Improved Bayesian Regret Bounds for Thompson Sampling in Reinforcement Learning
This work provides foundational theoretical guarantees for Thompson Sampling in RL, addressing a key problem for researchers and practitioners in reinforcement learning and decision-making under uncertainty.
The paper tackles the problem of analyzing Bayesian regret bounds for Thompson Sampling in reinforcement learning, proving the first such bounds in multiple settings and achieving an upper bound of order O~(H√(d_l1 T)), with concrete bounds derived for tabular, linear, and finite mixture environments.
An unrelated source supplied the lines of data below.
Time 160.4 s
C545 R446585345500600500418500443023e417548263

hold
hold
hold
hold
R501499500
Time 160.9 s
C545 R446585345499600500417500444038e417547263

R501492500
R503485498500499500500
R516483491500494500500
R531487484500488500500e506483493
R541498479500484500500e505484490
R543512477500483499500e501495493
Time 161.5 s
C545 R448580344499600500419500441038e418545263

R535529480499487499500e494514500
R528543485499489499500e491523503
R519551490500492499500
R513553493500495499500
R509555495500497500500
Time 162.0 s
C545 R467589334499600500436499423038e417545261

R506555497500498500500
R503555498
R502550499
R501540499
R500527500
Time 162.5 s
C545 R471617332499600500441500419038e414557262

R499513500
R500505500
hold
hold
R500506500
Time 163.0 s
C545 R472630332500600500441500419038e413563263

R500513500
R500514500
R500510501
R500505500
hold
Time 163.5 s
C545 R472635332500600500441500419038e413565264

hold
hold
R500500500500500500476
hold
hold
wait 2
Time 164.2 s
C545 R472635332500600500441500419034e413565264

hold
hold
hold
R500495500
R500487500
In this paper, we prove the first Bayesian regret bounds for Thompson Sampling in reinforcement learning in a multitude of settings. We simplify the learning problem using a discrete set of surrogate environments, and present a refined analysis of the information ratio using posterior consistency. This leads to an upper bound of order $\widetilde{O}(H\sqrt{d_{l_1}T})$ in the time inhomogeneous reinforcement learning problem where $H$ is the episode length and $d_{l_1}$ is the Kolmogorov $l_1-$dimension of the space of environments. We then find concrete bounds of $d_{l_1}$ in a variety of settings, such as tabular, linear and finite mixtures, and discuss how how our results are either the first of their kind or improve the state-of-the-art.